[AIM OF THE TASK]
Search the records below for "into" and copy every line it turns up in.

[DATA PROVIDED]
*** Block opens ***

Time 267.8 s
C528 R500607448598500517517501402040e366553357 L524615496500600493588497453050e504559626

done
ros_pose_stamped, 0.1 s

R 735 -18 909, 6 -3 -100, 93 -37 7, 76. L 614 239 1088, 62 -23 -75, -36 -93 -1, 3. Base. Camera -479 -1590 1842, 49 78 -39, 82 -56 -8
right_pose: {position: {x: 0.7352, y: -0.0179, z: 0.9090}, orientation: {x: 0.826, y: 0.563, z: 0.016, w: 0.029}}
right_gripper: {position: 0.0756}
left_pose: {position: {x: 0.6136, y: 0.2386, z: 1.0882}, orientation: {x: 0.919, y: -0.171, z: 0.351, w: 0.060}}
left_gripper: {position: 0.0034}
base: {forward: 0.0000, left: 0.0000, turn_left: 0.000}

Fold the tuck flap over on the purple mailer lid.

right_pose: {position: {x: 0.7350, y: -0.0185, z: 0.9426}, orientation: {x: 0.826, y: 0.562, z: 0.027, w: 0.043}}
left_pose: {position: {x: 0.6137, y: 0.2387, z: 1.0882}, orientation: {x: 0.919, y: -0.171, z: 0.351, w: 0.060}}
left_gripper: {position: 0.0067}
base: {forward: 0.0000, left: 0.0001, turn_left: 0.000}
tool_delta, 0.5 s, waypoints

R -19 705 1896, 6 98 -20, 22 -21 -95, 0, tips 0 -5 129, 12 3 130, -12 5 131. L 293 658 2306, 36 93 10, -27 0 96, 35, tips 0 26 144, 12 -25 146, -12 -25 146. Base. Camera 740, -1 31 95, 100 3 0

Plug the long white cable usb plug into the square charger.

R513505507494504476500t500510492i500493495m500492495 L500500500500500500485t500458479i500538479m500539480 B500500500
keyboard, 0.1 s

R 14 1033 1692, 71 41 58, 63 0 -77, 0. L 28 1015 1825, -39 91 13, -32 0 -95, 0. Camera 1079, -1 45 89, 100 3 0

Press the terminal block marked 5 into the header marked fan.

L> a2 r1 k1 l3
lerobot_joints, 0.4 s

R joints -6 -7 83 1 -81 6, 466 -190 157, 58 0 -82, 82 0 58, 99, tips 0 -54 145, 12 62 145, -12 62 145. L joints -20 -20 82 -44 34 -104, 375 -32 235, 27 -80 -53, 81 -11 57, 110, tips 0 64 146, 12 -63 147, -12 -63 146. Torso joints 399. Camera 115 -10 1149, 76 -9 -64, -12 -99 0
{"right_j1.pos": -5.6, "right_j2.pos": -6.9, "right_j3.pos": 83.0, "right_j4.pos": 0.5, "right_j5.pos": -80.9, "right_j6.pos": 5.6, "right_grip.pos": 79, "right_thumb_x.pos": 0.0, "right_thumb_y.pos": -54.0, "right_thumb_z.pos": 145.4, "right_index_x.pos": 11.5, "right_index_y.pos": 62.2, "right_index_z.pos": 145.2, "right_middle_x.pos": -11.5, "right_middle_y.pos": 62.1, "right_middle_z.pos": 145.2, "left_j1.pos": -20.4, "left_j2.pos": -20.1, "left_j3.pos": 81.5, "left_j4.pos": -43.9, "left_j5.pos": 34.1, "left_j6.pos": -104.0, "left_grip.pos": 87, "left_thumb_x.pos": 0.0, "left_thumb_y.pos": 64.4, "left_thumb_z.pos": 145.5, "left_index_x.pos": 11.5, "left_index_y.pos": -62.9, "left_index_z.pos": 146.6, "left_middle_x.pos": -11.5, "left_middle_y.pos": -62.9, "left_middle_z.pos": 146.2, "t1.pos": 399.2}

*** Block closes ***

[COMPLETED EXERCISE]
Plug the long white cable usb plug into the square charger.
Press the terminal block marked 5 into the header marked fan.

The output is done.